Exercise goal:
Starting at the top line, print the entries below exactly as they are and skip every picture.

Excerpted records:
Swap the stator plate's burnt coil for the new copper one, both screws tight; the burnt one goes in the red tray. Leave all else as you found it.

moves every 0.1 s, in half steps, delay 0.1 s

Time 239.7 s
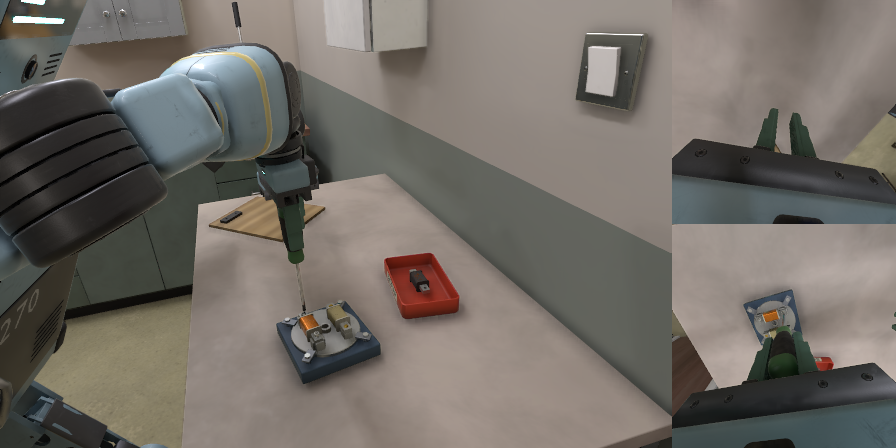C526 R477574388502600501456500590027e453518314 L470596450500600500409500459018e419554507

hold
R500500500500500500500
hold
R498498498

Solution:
Swap the stator plate's burnt coil for the new copper one, both screws tight; the burnt one goes in the red tray. Leave all else as you found it.

moves every 0.1 s, in half steps, delay 0.1 s

Time 239.7 s
C526 R477574388502600501456500590027e453518314 L470596450500600500409500459018e419554507

hold
R500500500500500500500
hold
R498498498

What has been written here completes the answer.